While the actor waited, Dr. Ahriman took off his suit coat and rolled up his shirtsleeves. He checked his reflection in a mirror above a sideboard. Perfect. His forearms were powerful, thatched with hair, manly without being Neanderthalian. When he left this room at midnight and strolled down the hall to Caulfield’s room, he would sling his coat over his shoulder, the very picture of a weary, hardworking, deeply committed, and sexy man of medicine.
Ahriman drew a chair to the sofa and sat facing the actor. “Be calm.”
“I am calm.”
Jiggle, jiggle, the blue eyes that made Nurse Ganguss weak.

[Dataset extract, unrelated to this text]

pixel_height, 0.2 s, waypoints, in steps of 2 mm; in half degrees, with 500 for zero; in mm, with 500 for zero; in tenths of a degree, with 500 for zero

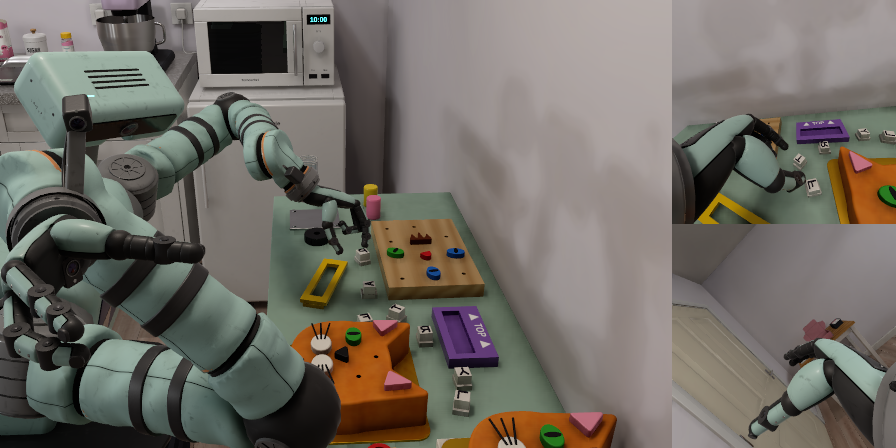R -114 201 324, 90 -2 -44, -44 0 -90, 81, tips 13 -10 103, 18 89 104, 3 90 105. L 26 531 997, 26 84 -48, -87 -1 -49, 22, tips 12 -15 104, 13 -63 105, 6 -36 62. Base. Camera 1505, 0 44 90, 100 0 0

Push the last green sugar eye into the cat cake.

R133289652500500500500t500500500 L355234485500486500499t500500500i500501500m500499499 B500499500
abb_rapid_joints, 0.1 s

This prince of the box office had come to Ahriman the younger rather than to any other therapist because of the doctor’s Hollywood pedigree. Ahriman the elder, Josh, had been dead of petits-fours poisoning when this lad had still been failing math, history, and assorted other courses in junior high school, so the two had never worked together. But the actor reasoned that if the great director had won two Oscars, then the son of the great director must be the best psychiatrist in the world. “Except, maybe, for Freud,” he had told the doctor, “but he’s way over there in Europe somewhere, and I can’t be flying back and forth all the time for sessions.”

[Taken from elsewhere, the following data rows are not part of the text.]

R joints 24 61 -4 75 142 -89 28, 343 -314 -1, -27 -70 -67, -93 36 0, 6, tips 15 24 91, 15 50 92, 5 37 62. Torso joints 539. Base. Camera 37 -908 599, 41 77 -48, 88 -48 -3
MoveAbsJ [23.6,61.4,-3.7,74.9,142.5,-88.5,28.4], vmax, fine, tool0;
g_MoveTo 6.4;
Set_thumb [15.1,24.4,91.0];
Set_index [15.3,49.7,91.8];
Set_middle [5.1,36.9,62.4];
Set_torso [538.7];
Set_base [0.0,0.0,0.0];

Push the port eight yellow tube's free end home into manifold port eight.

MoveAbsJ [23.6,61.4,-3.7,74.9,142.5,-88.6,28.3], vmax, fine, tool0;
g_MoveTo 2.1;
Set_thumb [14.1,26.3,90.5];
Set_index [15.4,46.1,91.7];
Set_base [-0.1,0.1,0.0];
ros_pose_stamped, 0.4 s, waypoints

After Robert Downey Jr. was finally sent to prison for a long stay, this hunk of marketable meat had worried that he, too, might be caught by “fascist drug-enforcement agents.” While he was loath to change his lifestyle to please the forces of repression, he was even less enthusiastic about sharing a prison cell with a homicidal maniac who had a seventeen-inch neck and no gender preferences.
Although Ahriman regularly turned away patients with serious drug problems, he had taken on this one. The actor moved in elite social circles, where he could make rare mischief with a singularly high entertainment value for the doctor. Indeed, already, utilizing the actor, an extraordinary game was being prepared for play, one that would have profound national and international consequences.

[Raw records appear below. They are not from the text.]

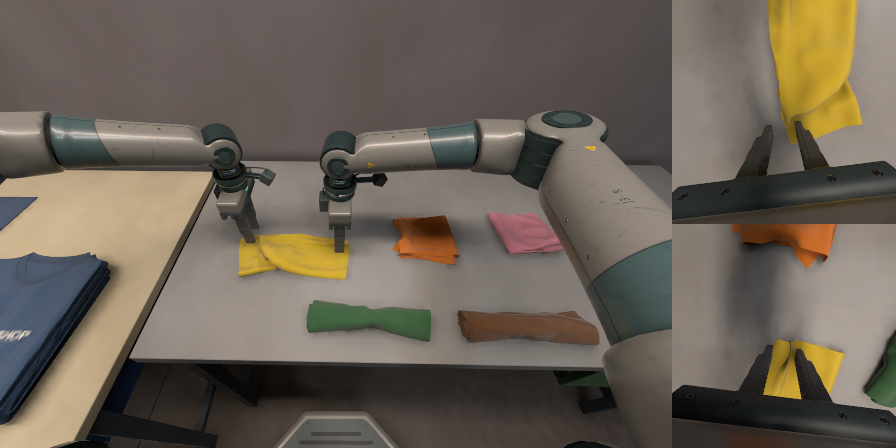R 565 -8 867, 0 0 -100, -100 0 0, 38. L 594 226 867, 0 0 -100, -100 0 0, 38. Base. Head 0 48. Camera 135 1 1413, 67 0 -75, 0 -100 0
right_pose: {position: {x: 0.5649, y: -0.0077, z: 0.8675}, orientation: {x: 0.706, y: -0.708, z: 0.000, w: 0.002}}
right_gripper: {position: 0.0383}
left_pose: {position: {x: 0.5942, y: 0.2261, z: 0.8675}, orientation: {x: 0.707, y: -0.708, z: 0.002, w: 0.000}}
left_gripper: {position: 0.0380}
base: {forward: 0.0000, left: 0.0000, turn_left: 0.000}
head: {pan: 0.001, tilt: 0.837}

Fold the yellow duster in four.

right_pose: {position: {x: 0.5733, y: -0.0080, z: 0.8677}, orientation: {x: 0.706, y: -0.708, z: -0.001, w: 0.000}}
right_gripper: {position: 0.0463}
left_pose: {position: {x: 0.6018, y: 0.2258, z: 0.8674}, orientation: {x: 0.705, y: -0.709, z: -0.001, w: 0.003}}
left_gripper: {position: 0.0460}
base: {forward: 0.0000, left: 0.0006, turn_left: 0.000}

“I have some important instructions for you,” Ahriman said.
Someone rapped urgently on the door to the suite.
Martie was trying to get Skeet into a bathrobe, but he was resisting.
“Honey,” she said, “it’s chilly tonight. You can’t go outside in just these thin pajamas.”
“This robe sucks,” Skeet protested. “They provided it here. It’s not mine, Martie. It’s all nubbly with fuzz balls, and I hate the stripes.”
In his prime, before drugs wasted him, the kid had drawn women the way the scent of raw beef brought Valet running. In those days, he’d been a good dresser, the male bird in full plumage. Even now, in his ruin, Skeet’s sartorial good taste occasionally resurfaced, although Martie didn’t understand why it had to surface now.
Snapping shut the packed suitcase, Dusty said, “Let’s go.”
Improvising frantically, Martie tore the blanket off Skeet’s bed and draped it over his shoulders. “How’s this?”
“Sort of American Indian,” he said, pulling the blanket around himself. “I like it.”
She took Skeet by the arm and hustled him toward the door, where Dusty was waiting.
“Wait!” Skeet said, halting, turning. “The lottery tickets.”
“What lottery tickets?”
“In the nightstand,” Dusty said. “Tucked in the Bible.”
“We can’t leave without them,” Skeet insisted.
In response to the rapping on the door, the doctor called out impatiently, “I am not to be disturbed here.”
A hesitation, and then more rapping.
To the actor, Ahriman said quietly, “Go into the bedroom, lie down on the bed, and wait for me.”
As though the direction he had just received was from a lover promising all the delights of the flesh, the actor rose from the sofa and glided out of the room. Each liquid step, each roll of the hips was sufficiently seductive to fill theater seats all over the world.